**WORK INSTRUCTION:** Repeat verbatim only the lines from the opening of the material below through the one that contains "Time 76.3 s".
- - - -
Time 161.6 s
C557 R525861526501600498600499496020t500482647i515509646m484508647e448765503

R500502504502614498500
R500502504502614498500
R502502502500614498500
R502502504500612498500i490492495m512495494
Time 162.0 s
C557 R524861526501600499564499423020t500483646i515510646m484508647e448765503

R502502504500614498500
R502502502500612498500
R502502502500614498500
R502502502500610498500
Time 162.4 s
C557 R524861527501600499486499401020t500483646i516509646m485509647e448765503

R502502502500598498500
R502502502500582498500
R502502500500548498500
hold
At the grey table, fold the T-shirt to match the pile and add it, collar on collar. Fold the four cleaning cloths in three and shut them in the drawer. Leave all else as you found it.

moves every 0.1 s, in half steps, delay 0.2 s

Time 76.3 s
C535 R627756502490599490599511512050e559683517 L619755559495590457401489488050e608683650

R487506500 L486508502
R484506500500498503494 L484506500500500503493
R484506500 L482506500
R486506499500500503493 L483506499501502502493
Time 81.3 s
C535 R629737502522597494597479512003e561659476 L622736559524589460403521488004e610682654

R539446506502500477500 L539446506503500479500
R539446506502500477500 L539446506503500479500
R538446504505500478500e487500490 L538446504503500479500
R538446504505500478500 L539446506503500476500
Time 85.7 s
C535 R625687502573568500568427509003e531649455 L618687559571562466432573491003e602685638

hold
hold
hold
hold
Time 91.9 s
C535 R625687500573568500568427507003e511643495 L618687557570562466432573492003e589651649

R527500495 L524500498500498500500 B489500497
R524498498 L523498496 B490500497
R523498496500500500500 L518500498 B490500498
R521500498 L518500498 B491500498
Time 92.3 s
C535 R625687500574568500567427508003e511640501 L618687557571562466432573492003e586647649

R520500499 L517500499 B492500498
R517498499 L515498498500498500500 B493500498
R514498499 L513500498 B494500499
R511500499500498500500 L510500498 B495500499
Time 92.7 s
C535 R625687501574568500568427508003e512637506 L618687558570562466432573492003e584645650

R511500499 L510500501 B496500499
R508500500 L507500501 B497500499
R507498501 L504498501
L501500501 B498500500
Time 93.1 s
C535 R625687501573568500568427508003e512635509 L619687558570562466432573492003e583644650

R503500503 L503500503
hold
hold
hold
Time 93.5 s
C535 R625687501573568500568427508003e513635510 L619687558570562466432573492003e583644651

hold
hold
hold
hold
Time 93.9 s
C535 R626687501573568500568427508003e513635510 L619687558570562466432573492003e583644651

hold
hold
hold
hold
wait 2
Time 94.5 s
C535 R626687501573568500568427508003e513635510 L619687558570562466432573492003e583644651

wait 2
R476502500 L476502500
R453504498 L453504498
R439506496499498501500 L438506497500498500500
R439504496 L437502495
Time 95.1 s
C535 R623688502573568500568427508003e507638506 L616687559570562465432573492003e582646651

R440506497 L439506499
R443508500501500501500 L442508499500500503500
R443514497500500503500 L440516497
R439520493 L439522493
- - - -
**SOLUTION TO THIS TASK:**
Time 161.6 s
C557 R525861526501600498600499496020t500482647i515509646m484508647e448765503

R500502504502614498500
R500502504502614498500
R502502502500614498500
R502502504500612498500i490492495m512495494
Time 162.0 s
C557 R524861526501600499564499423020t500483646i515510646m484508647e448765503

R502502504500614498500
R502502502500612498500
R502502502500614498500
R502502502500610498500
Time 162.4 s
C557 R524861527501600499486499401020t500483646i516509646m485509647e448765503

R502502502500598498500
R502502502500582498500
R502502500500548498500
hold
At the grey table, fold the T-shirt to match the pile and add it, collar on collar. Fold the four cleaning cloths in three and shut them in the drawer. Leave all else as you found it.

moves every 0.1 s, in half steps, delay 0.2 s

Time 76.3 s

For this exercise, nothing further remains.